Page 04: Asparagus and White Cheddar sauce
Faheud’s Cookbook, Page 04
Asparagus and White Cheddar sauce
© 2004 George Reed
This recipe is very much about timing and instinct. You can achieve a good result with bad luck on timing, but if you hit it all just right you can make a true believer out of someone who hates cheese and is known to spot asparagus on the menu and flee into the night—napkin tucked into their collar.
These basic principals will serve you well as you get into the actual recipe:
- There is no such thing as a fast, hands-off white cheddar sauce. There **is** such a thing as a fast, hands-off gooey, scorched, hideous reason to go on a nice long fast. Nuff said.
- Over-cooked asparagus belongs in a tin can, loving sealed, blazoned with colorful labels, and buried wherever they left Jimmy Hoffa. Both are equally nice to have show up at dinner time.
Ingredients to acquire:
- 1 ‘bunch’ of asparagus per four diners. If they start drooling on hearing this is on the menu, double that or you’ll have lots of asparagus kidnapping during dinner and that is less than fortunate.
- 1 steamer pot—or 1 Dutch oven that has that cool, multi-layered metal bottom that allows you to cook any veggie with like 2 tablespoons of water.
- 1 sprig of fresh oregano or sweet basil
- ¼ tsp salt
- 1 stick salted butter.
- 4 tablespoons flour
- 1 pint half and half
- 1 pint whole milk - Keep the 2% and skim milk for your Wheaties, or whatever, please. If you try to use soy milk, the saucepan will fly up, smack you on the forehead and run away with the spoon…
- 1 pound, finely grated white cheddar cheese. You can use yellow cheddar, but the sauce will not be as creamy.

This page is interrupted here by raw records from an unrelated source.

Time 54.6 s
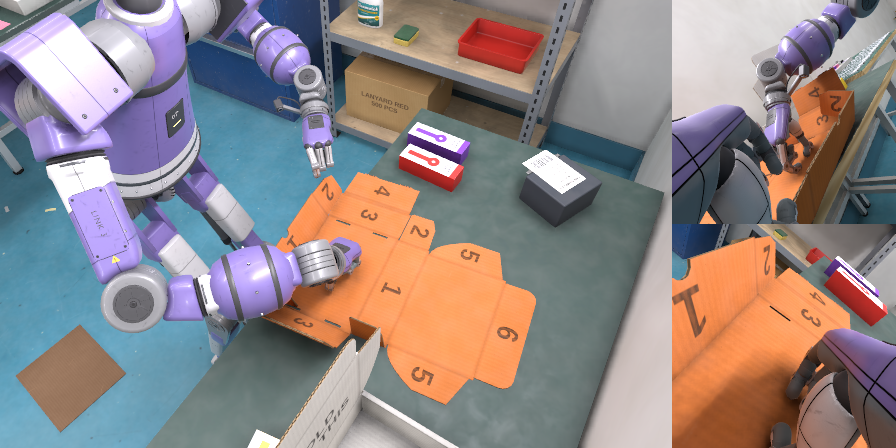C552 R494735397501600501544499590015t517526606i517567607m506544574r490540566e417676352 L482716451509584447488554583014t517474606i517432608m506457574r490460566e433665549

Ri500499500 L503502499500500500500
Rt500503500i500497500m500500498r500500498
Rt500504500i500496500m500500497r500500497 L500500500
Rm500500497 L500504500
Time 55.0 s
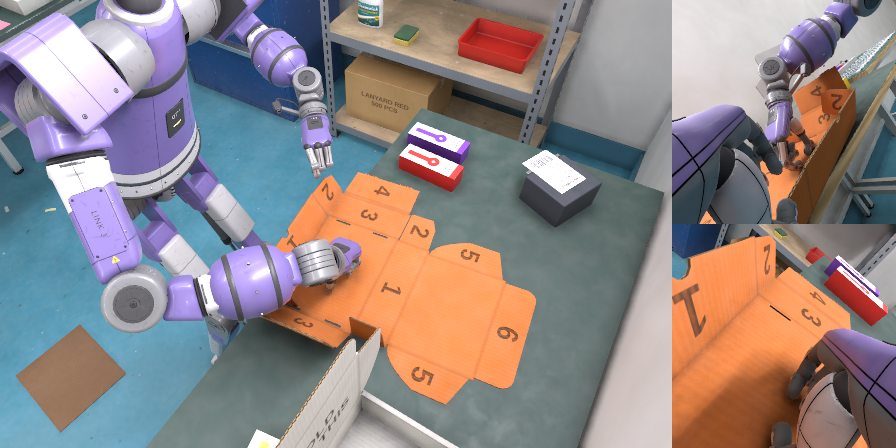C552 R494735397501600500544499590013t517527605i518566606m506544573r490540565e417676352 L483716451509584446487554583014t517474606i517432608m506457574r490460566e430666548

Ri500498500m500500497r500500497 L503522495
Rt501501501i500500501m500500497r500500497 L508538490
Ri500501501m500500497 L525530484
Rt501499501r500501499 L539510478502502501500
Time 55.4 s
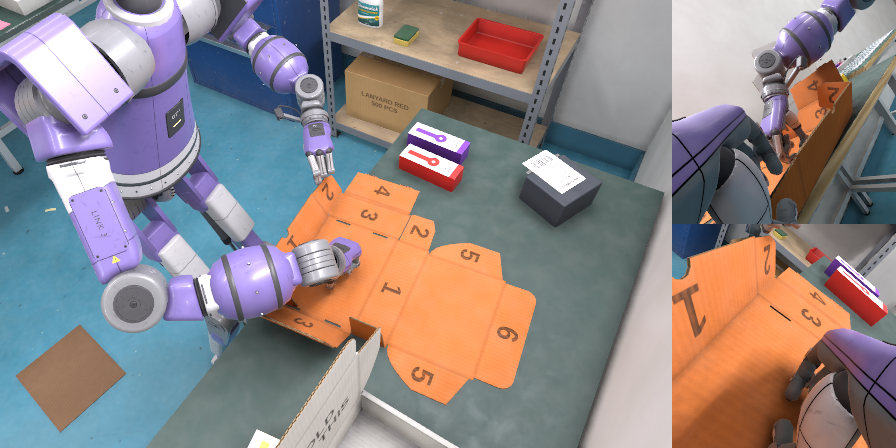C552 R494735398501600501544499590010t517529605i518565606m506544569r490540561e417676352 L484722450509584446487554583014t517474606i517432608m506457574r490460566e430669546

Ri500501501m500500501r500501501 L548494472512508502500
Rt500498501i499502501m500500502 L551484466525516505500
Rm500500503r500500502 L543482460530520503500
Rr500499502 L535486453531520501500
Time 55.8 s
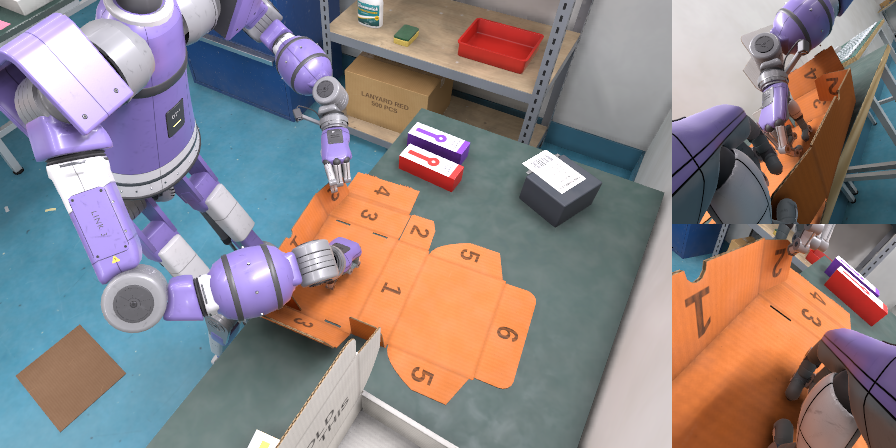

Its rather important that the cheese have been near a cow at some point in its existence, so if you use Velveeta, I will find you.
Preparing the Asparagus:
- Wash the asparagus thoroughly.
- Break off the bottom end—it will naturally split at the point where the stalk becomes woody. Nothing yorks up a great cheese sauce like a mouthful of splinters…
- Place in as little water as you can get away with based on your pan/pot type.
- Heat until the water is turning to steam. Maintain enough heat to produce a very hot steam and cook until the asparagus is bright green and is just thinking about being tender. Remove from heat. It will finish tenderizing on its own.
White Cheddar Sauce
- In advance, grate up 1 pound of medium sharp, white cheddar cheese. You may have some trouble keeping the snackers out of it, but the consistent and loving application of spoon to knuckles tends to minimize the damage.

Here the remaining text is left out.